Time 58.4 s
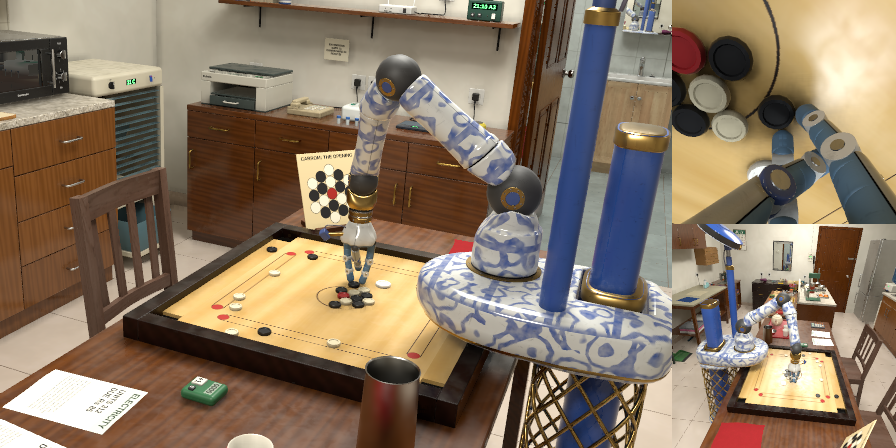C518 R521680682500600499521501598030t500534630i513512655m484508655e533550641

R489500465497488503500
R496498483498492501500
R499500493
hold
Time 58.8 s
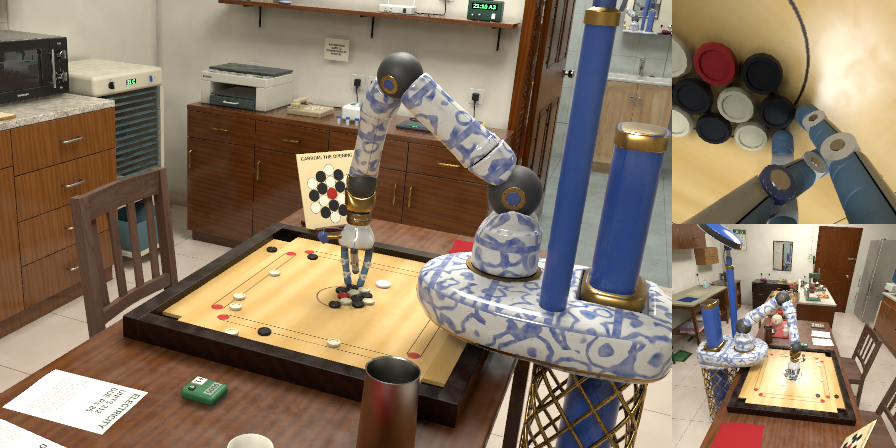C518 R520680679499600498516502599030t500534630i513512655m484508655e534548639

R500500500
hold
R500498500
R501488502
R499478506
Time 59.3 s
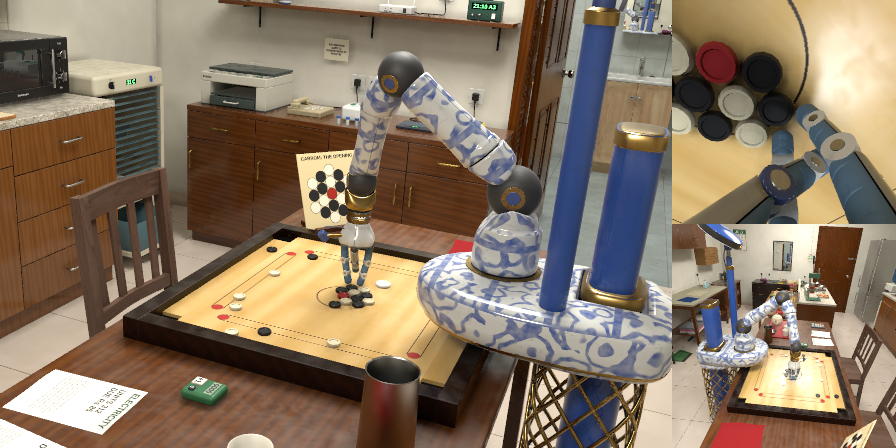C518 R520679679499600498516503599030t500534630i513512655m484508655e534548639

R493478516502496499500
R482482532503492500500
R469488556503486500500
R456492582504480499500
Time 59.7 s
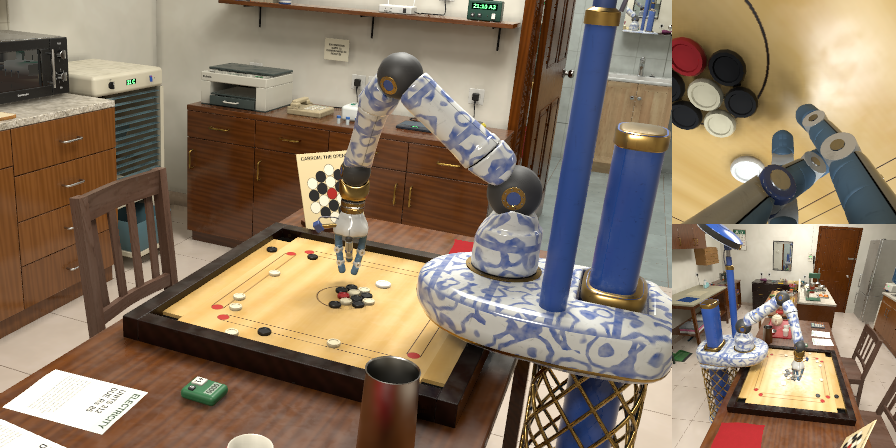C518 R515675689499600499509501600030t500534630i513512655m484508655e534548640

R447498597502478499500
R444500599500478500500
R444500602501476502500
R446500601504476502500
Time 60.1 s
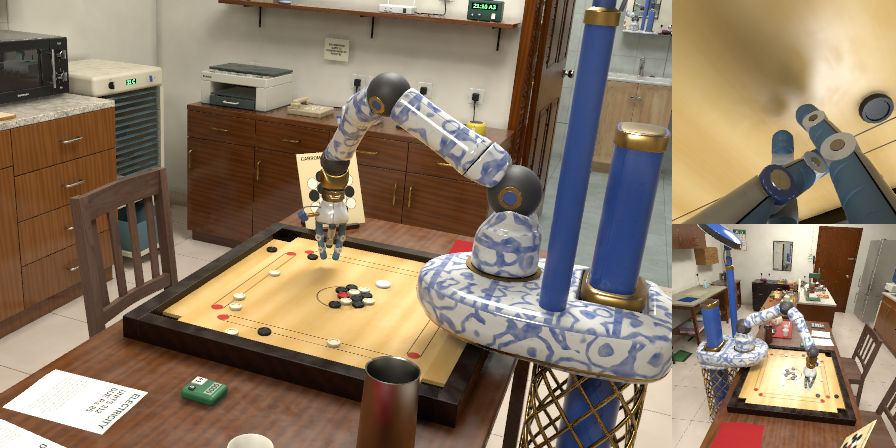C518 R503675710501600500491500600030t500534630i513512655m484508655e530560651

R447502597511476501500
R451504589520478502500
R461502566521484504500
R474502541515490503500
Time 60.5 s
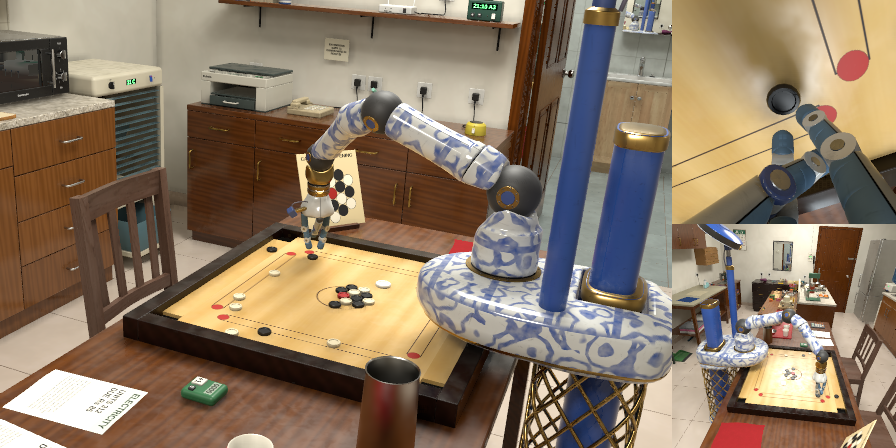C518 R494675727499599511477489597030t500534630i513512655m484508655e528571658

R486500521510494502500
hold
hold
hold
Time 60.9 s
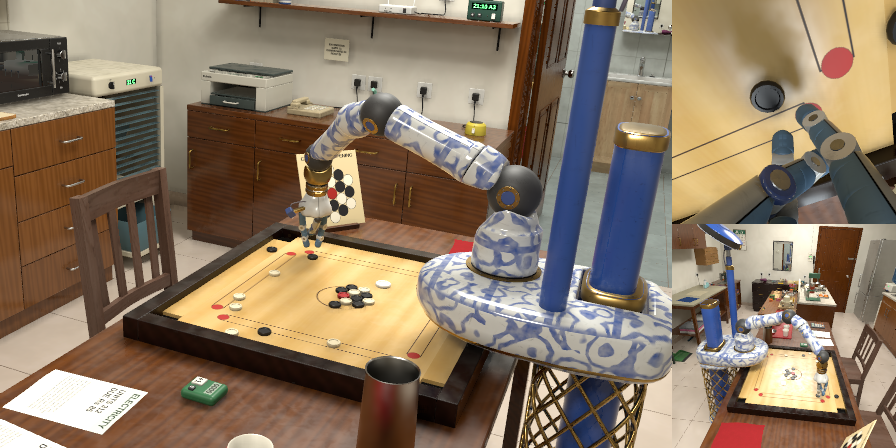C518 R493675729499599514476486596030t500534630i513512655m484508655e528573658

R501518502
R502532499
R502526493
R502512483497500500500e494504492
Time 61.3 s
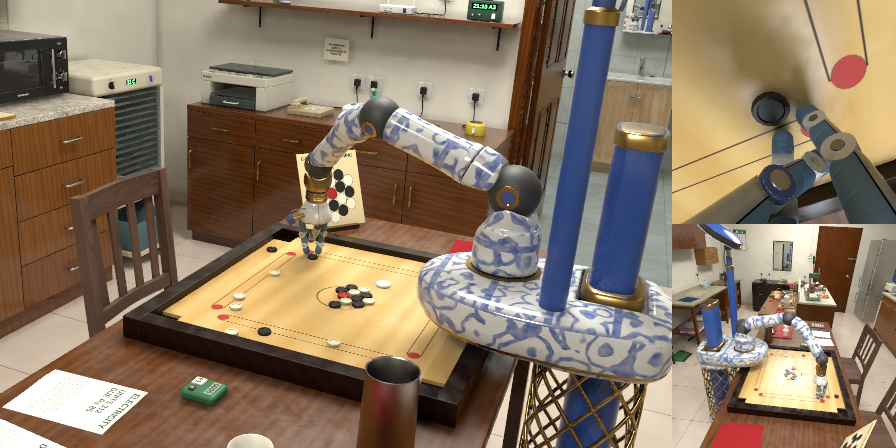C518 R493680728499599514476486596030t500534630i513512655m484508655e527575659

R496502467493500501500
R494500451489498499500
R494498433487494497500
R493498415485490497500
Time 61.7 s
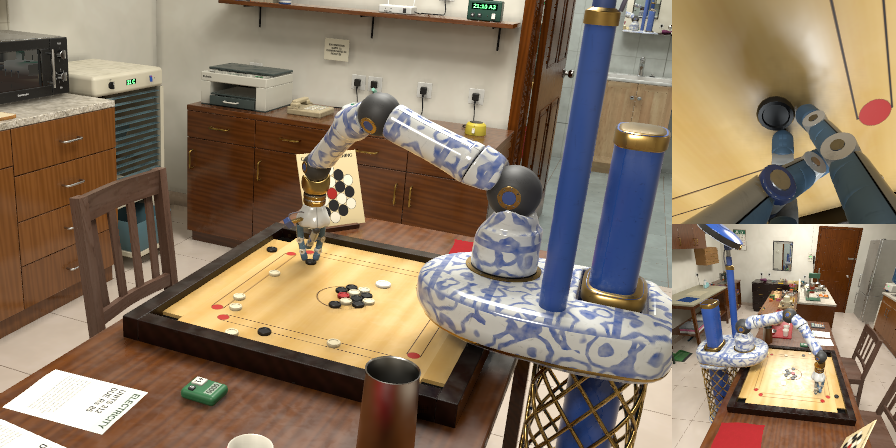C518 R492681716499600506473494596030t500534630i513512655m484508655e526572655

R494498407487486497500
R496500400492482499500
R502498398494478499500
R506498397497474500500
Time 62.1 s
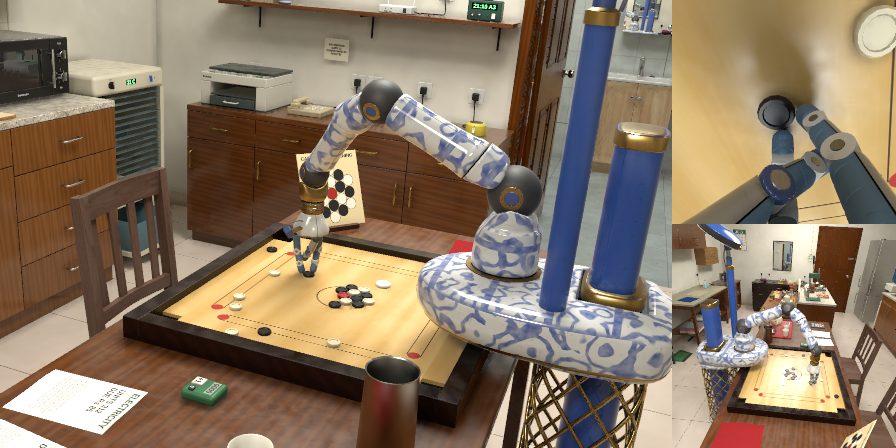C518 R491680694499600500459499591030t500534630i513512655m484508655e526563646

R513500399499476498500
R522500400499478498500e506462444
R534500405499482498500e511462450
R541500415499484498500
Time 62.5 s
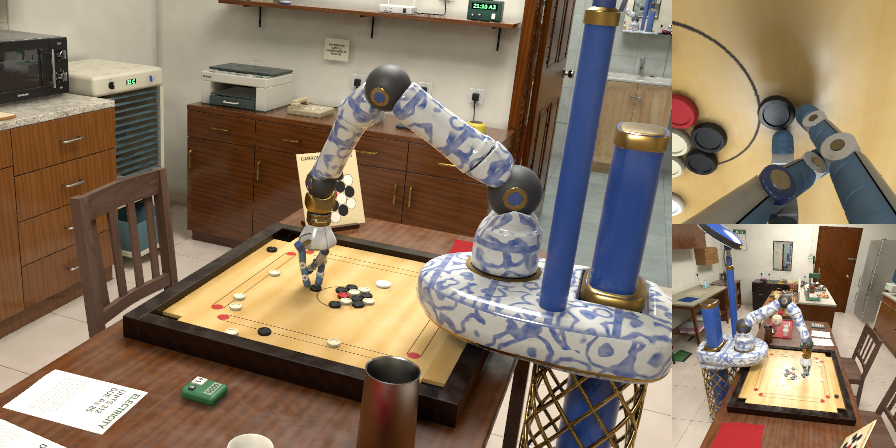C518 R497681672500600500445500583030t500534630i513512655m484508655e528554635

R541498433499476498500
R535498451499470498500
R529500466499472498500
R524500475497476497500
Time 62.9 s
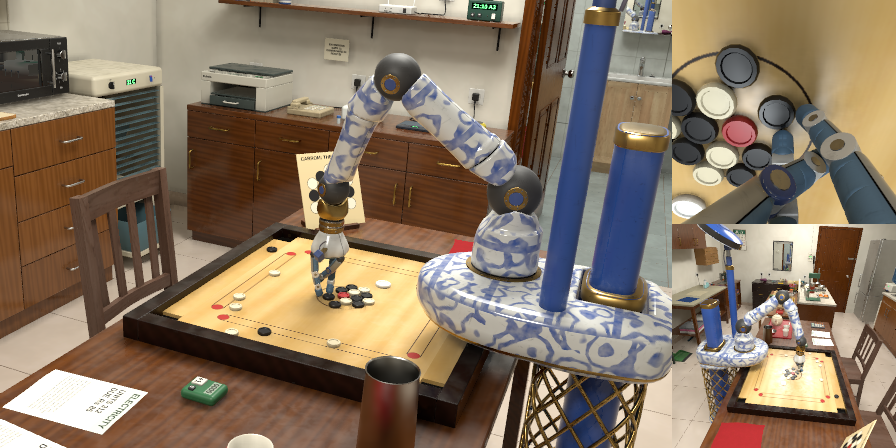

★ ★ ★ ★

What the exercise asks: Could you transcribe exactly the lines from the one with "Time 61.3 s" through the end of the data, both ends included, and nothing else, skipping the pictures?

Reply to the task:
Time 61.3 s
C518 R493680728499599514476486596030t500534630i513512655m484508655e527575659

R496502467493500501500
R494500451489498499500
R494498433487494497500
R493498415485490497500
Time 61.7 s
C518 R492681716499600506473494596030t500534630i513512655m484508655e526572655

R494498407487486497500
R496500400492482499500
R502498398494478499500
R506498397497474500500
Time 62.1 s
C518 R491680694499600500459499591030t500534630i513512655m484508655e526563646

R513500399499476498500
R522500400499478498500e506462444
R534500405499482498500e511462450
R541500415499484498500
Time 62.5 s
C518 R497681672500600500445500583030t500534630i513512655m484508655e528554635

R541498433499476498500
R535498451499470498500
R529500466499472498500
R524500475497476497500
Time 62.9 s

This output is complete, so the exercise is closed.